10,000 HLS/RTMP Live Video Streaming Servers With Docker + Nginx

It used to be hours of tedious work, combined with expensive proprietary licenses for single-server software desperately straining a CDN. Video streaming was a pain. A real pain. If it wasn't the client CPU speed and bad codecs, it was the ISP bandwidth, or the server capacity.

If you want to spin up a service like Netflix or Youtube, it's easier because of the technologies available, but it's tougher because of the scale. To be honest, it's never been easy; the problem has merely moved location: from the pipe, to the server farm.

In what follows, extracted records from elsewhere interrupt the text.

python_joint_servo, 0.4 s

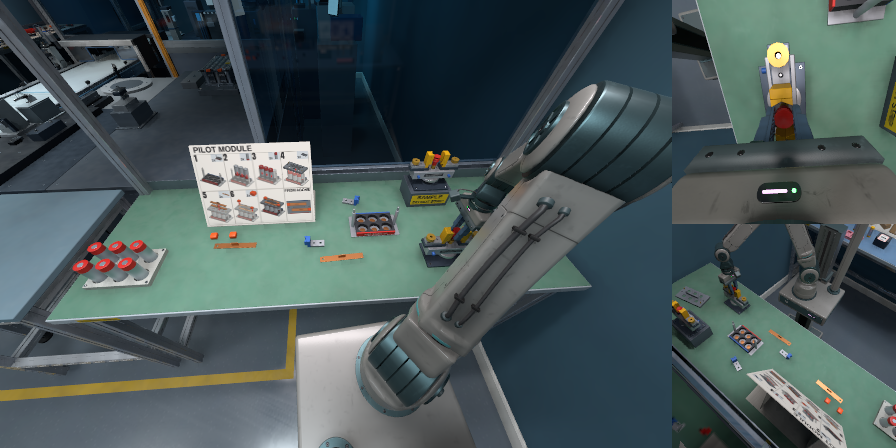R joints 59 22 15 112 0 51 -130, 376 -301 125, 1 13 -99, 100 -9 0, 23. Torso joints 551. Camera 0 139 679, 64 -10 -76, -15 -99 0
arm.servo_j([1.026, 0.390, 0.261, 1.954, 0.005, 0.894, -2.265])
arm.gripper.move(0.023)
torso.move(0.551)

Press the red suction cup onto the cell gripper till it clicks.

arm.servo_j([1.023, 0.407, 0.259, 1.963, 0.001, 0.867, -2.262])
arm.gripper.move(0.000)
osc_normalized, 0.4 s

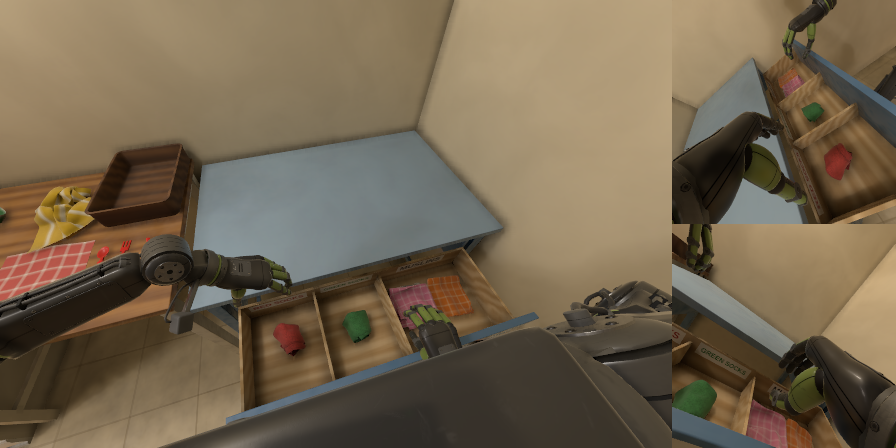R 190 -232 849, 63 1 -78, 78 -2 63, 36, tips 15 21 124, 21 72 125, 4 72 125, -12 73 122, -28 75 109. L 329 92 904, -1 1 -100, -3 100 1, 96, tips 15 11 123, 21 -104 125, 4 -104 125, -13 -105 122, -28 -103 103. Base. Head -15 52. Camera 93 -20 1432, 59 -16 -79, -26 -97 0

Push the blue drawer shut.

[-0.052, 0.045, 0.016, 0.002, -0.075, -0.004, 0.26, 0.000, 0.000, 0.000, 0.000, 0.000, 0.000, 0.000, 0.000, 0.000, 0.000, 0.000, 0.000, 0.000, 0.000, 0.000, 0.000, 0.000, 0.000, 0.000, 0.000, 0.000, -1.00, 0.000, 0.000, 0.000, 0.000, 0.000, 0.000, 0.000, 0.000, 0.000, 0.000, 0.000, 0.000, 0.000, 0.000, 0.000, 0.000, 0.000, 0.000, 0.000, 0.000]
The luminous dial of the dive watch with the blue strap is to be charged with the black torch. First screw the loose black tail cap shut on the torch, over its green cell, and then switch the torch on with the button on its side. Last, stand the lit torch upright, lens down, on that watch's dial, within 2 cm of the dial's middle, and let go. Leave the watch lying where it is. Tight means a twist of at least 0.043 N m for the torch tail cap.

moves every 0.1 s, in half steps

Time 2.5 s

Which brings us onto our challenge. We all know the high-availability architecture for web applications using load balancers.

We all know how Peering (https://en.wikipedia.org/wiki/Peering) and CDNs (https://en.wikipedia.org/wiki/Content_delivery_network) work.

Let's say we need to create 10,000 video streaming servers which can read static files from their origin (with unlimited bandwidth), but also host live services which record to disk. It's an arbitrary number as usually only 5% of your users are on simultaneously.

How do we mutate to that from what we know about an HTTP web application?

First, some streaming history.

Back in the Days of the USSR

In the old 90s days of POTS modems, RealNetworks pioneered the Real-time Streaming Protocol (RTSP: more: https://en.wikipedia.org/wiki/Real_Time_Streaming_Protocol) as a specialist alternative to HTTP; then produced RealServer, which morphed into Helix Server (https://en.wikipedia.org/wiki/Helix_(multimedia_project).

The theory was fairly simple: it worked as stateful protocol on port 554 over TCP, and was a control layer on top of Real-time Transport Protocol (RTP) and Real-time Transport Control Protocol (RTCP). An example PLAY request looked like this:

C->S: PLAY rtsp://example.com/media.mp4 RTSP/1.0
      CSeq: 4
      Range: npt=5-20
      Session: 12345678

S->C: RTSP/1.0 200 OK
      CSeq: 4
      Session: 12345678
      RTP-Info: url=rtsp://example.com/media.mp4/streamid=0;seq=9810092;rtptime=3450012

Specification: https://www.ietf.org/rfc/rfc2326.txt

Almost Gone In A Flash

Then came the days of Flash. It wasn't long before the funky animation plugin transformed into a suite of products which offered functionality on the backend. 2002 bought along Macromedia's Real-time Messaging Protocol (RTMP: https://en.wikipedia.org/wiki/Real-Time_Messaging_Protocol) for audio, video, and data.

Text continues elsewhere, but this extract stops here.